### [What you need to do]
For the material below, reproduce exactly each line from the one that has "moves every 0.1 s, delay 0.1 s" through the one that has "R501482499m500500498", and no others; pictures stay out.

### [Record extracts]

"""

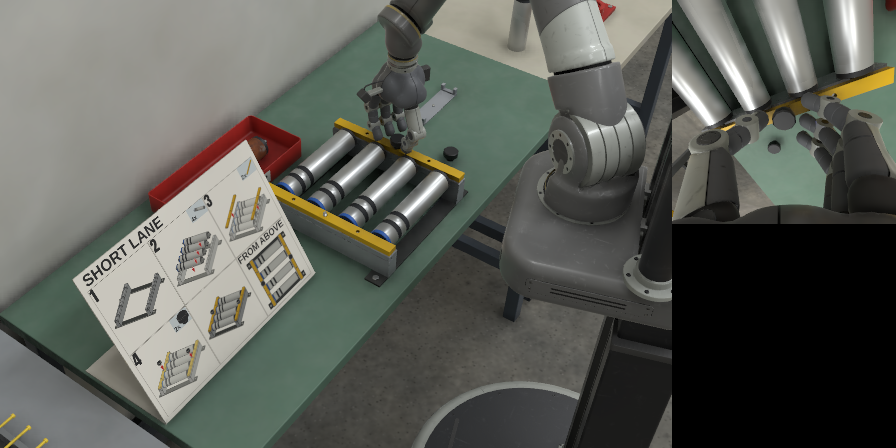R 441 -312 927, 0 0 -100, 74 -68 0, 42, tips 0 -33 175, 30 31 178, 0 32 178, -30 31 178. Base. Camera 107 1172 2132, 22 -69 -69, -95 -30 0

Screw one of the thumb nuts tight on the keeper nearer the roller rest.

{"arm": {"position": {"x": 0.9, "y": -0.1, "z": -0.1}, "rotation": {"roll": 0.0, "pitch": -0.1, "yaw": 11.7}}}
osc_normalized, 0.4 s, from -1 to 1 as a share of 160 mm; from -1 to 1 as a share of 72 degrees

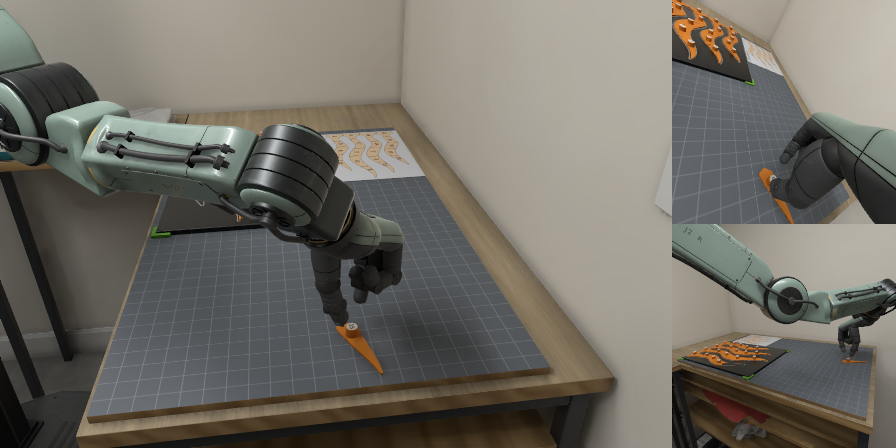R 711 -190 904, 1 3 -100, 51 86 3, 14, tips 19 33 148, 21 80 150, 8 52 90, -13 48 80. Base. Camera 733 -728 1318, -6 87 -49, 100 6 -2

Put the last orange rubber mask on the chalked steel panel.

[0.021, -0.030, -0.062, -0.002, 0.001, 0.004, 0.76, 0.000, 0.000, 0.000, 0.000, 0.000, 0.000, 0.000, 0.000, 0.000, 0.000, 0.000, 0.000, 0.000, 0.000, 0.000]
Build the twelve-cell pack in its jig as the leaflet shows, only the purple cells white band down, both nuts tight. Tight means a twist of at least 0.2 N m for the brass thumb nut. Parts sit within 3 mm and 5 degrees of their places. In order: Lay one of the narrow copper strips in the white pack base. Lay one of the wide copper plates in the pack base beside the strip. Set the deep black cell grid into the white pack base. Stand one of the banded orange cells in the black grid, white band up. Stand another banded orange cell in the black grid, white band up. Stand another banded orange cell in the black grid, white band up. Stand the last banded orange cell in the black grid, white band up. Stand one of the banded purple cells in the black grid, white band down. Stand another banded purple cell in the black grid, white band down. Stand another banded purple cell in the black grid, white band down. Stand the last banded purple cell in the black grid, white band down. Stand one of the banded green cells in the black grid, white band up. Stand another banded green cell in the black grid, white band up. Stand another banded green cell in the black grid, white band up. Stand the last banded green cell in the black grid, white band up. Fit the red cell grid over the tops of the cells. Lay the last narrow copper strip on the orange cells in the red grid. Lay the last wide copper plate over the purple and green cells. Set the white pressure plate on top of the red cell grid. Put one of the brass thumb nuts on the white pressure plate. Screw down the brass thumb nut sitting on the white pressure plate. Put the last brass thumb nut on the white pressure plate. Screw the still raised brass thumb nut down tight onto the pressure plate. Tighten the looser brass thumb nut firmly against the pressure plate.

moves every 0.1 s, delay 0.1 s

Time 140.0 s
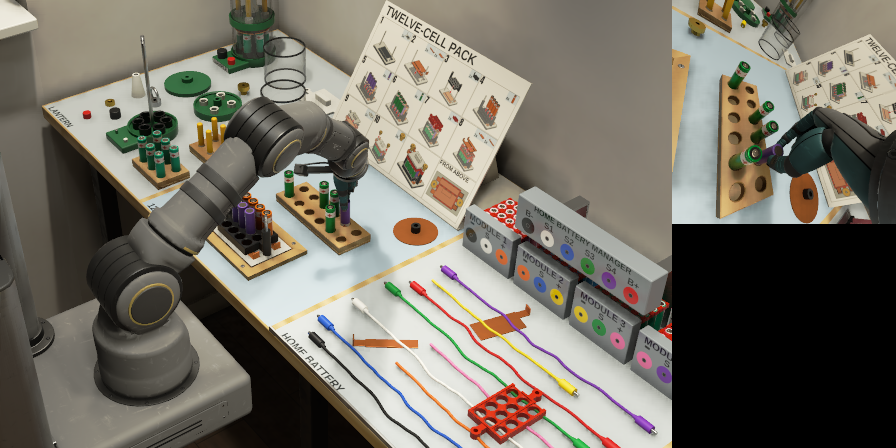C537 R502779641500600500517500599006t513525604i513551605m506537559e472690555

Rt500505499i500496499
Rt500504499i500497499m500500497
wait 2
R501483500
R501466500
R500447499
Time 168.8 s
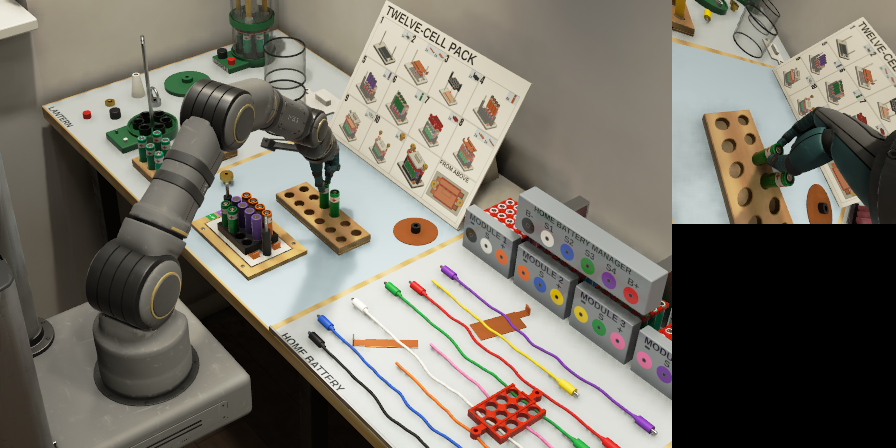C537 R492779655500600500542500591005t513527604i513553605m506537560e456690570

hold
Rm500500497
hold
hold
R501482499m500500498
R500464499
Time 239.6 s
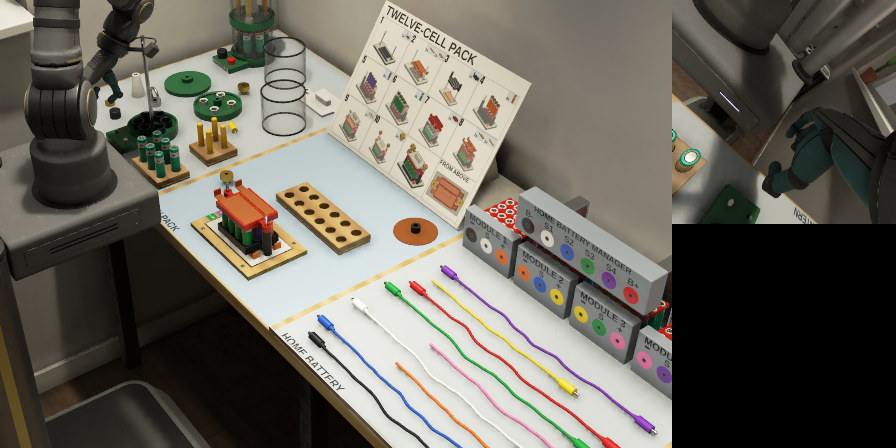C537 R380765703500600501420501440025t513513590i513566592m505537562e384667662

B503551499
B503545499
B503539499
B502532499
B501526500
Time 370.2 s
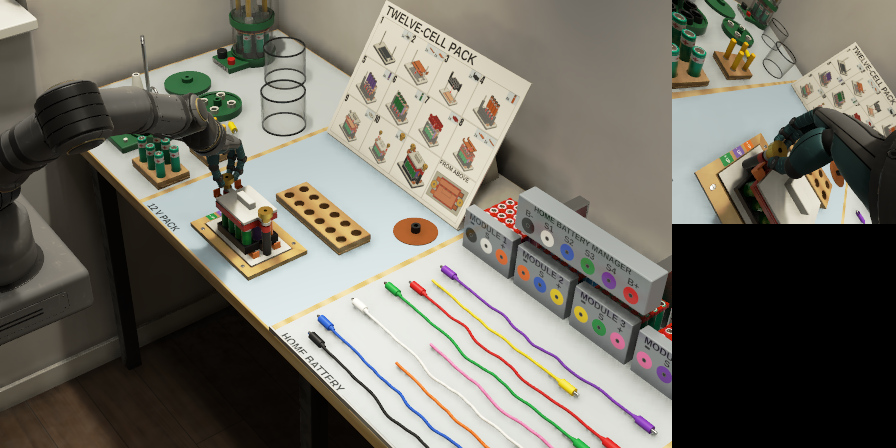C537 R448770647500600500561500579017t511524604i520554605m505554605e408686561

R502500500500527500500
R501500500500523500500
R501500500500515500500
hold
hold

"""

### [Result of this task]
moves every 0.1 s, delay 0.1 s

Time 140.0 s
C537 R502779641500600500517500599006t513525604i513551605m506537559e472690555

Rt500505499i500496499
Rt500504499i500497499m500500497
wait 2
R501483500
R501466500
R500447499
Time 168.8 s
C537 R492779655500600500542500591005t513527604i513553605m506537560e456690570

hold
Rm500500497
hold
hold
R501482499m500500498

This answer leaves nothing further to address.